Part 3 of 4
About Our Guest: Jim Kouzes is the Dean’s Executive Fellow of Leadership at Santa Clara University and coauthor with Barry Posner of the internationally award-winning and bestselling book, The Leadership Challenge, with more than 2 million copies sold. Jim and Barry have co-authored more than 30 other books, including The Truth About Leadership, Credibility, Encouraging the Heart, and A Leader’s Legacy. The Wall Street Journal named Jim as one of the ten best executive educators in the U.S., and in 2010 he was presented the Thought Leader Award by the Instructional Systems Association and in 2010 through 2012 recognized as one of HR Magazine’s Top 20 Most Influential International Thinkers. – Doctor Duncan
Most good leaders seem to be good storytellers. Can you share a story that illustrates the value of telling stories?
Stories are a powerful tool for teaching people about what’s important and what’s not, what works and what doesn’t, what is and what could be. Through stories, leaders pass on lessons about shared values and get others to work together.
When he was program director of knowledge management for the World Bank, management author Steve Denning learned firsthand how stories can change the course of an organization. After trying all the more traditional ways of getting people to change their behavior, Steve found that simple stories were the most effective means of communicating the essential messages within the organization.
“Nothing else worked,” Steve said. “Charts left listeners bemused. Prose remained unread. Dialogue was just too laborious and slow. Time after time, when faced with the task of persuading a group of managers or frontline staff in a large organization to get enthusiastic about a major change, I found that storytelling was the only thing that worked.”
How does storytelling affect the “stickiness” of information—in other words, making it memorable?
In a business climate obsessed with PowerPoint presentations, complex graphs and charts, and lengthy reports, storytelling may seem to some like a soft way of getting hard stuff done. It’s anything but that. Steve’s experience with storytelling is, in fact, supported by the data.
Research shows that when leaders want to communicate standards, stories are a much more effective means of communication than are corporate policy statements, data about performance, and even a story plus the data. Information is more quickly and accurately remembered when it is first presented in the form of an example or story.

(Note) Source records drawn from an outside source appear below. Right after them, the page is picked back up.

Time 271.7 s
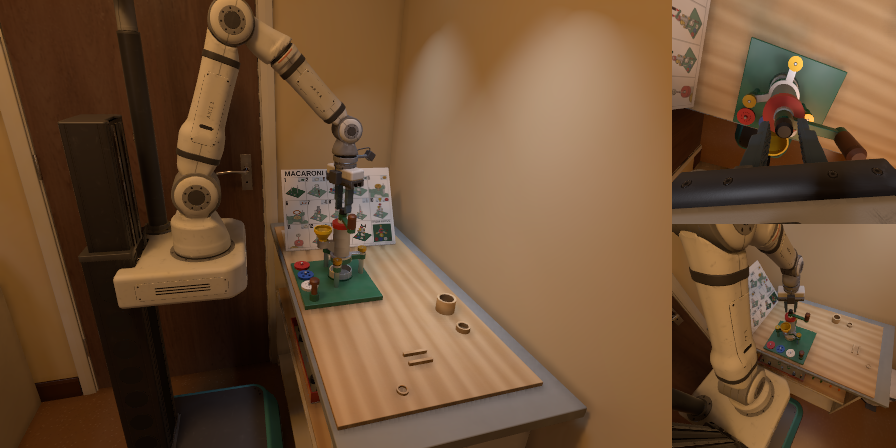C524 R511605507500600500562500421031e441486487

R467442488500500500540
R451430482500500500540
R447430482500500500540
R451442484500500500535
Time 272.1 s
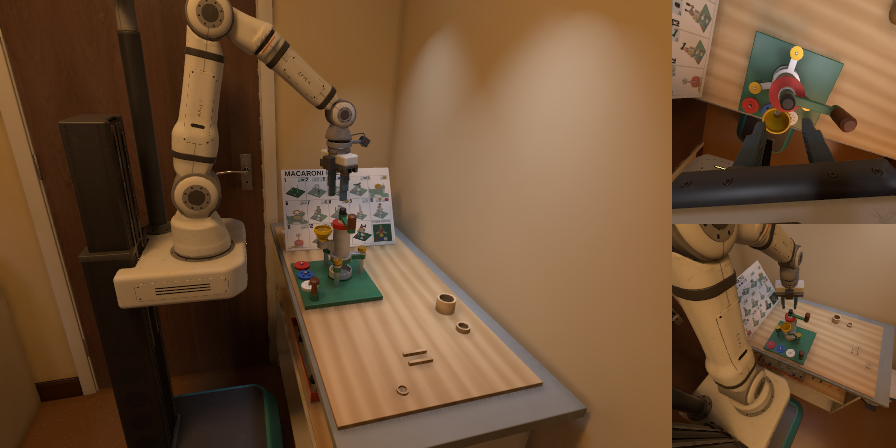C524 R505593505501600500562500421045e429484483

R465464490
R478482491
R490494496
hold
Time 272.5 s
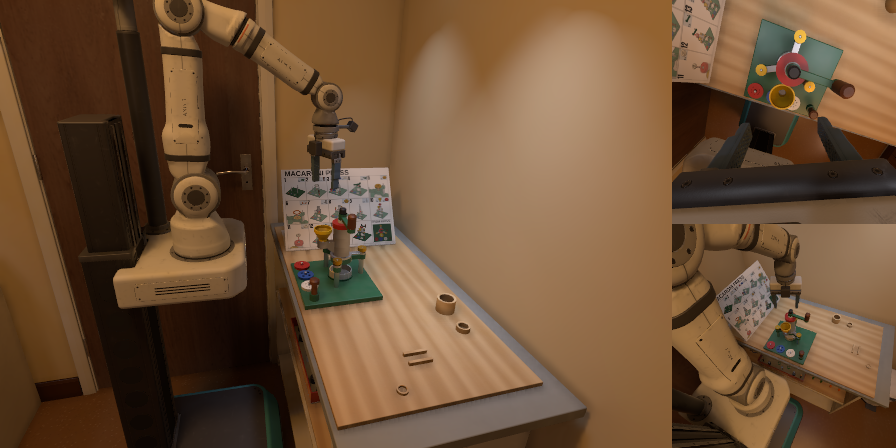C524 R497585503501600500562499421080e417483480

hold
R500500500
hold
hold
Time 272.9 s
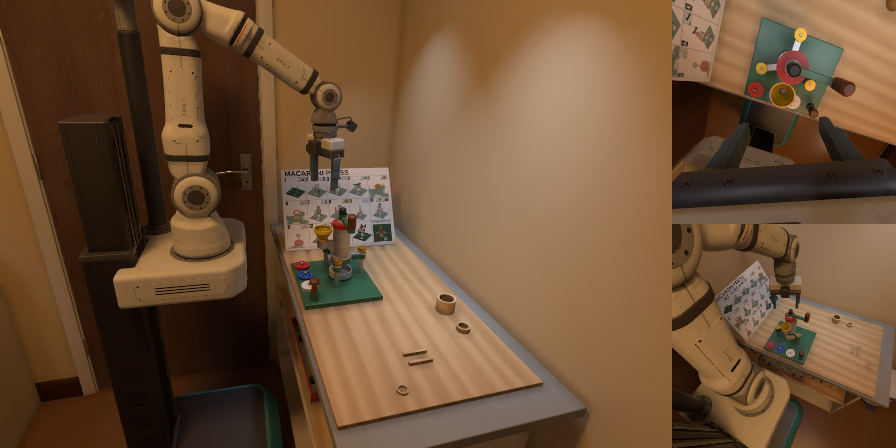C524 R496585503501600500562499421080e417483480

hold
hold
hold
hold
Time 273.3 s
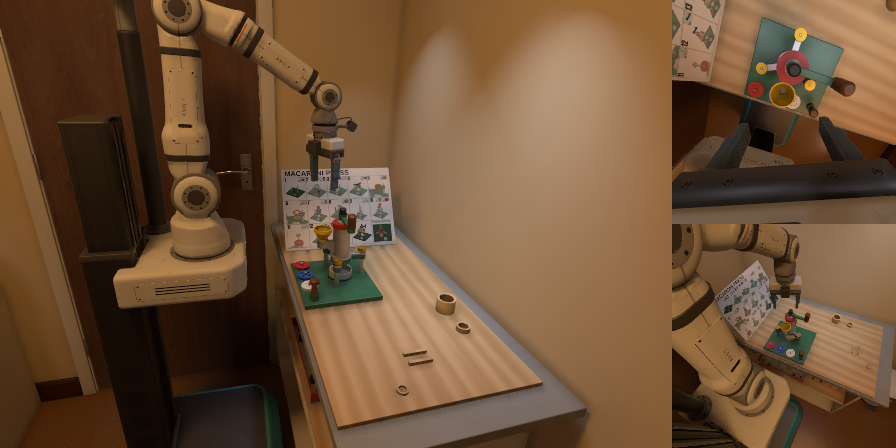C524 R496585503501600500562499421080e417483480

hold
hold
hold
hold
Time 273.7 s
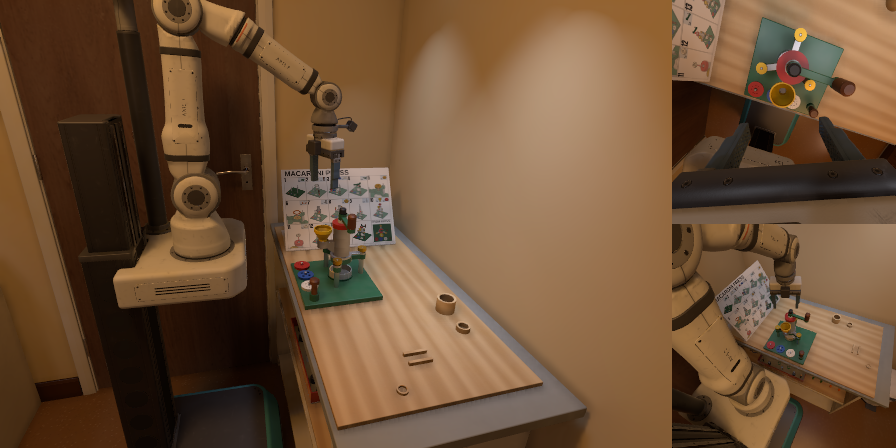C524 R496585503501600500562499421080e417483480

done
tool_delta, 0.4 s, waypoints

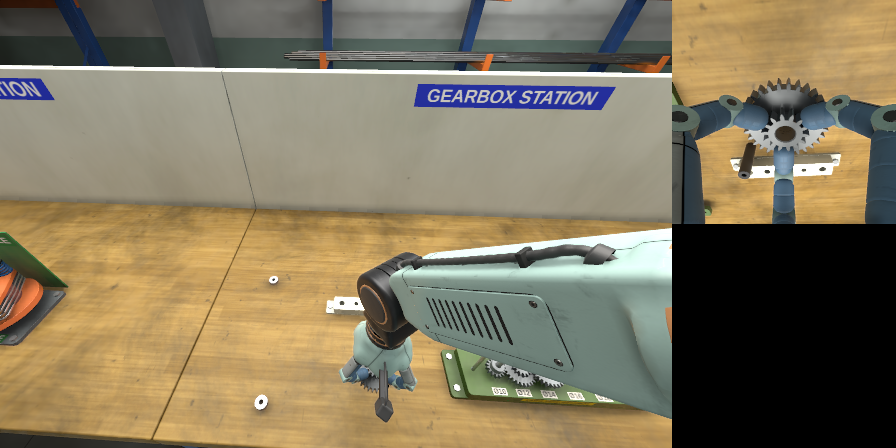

You’re suggesting that a relevant and well-told story is preferable to charts and graphs?
That’s certainly been Phillip Kane’s experience. Storytelling has been a part of his life since he was a kid. His dad was a great storyteller, and he used stories especially effectively to teach lessons. Phillip has carried the family tradition into his business life at Goodyear.
When Phillip was named to head up a large team with previously poor engagement scores for communication, he needed to find a way to be more proactive about connecting with employees. So he began writing to the team every Friday, telling them stories in “The Week,” essentially a newsletter in the form of stories with life lessons in them. He carried the practice with him when he was appointed president of Wingfoot Commercial Tire Systems, a 2,500-person wholly owned subsidiary of Goodyear.
Storytelling, Phillip says, accomplishes two things. It offers a framework for relating to the message—something that people encounter in their own lives that can bridge to the main point. It also offers him the chance to lead through an example rather than to come across simply as preaching.
Any other benefits?
Telling stories forces you to pay close attention to what your constituents are doing. Peers generally make better role models for what to do at work than famous people or ones several levels up in the hierarchy. When others hear or read a story about someone with whom they can identify, they are much more likely to see themselves doing the same thing. People seldom tire of hearing stories about themselves and the people they know. These stories get repeated, and the lessons of the stories get spread far and wide.
Stories by their nature are public forms of communication.
Storytelling is how people pass along lessons from generation to generation, culture to culture. Stories aren’t meant to be secret; they’re meant to be told.
Emory University psychology professor Drew Westen argues that “the stories our leaders tell us matter, probably almost as much as the stories our parents tell us as children, because they orient us to what is, what could be, and should be; to the worldviews they hold and to the values they hold sacred.”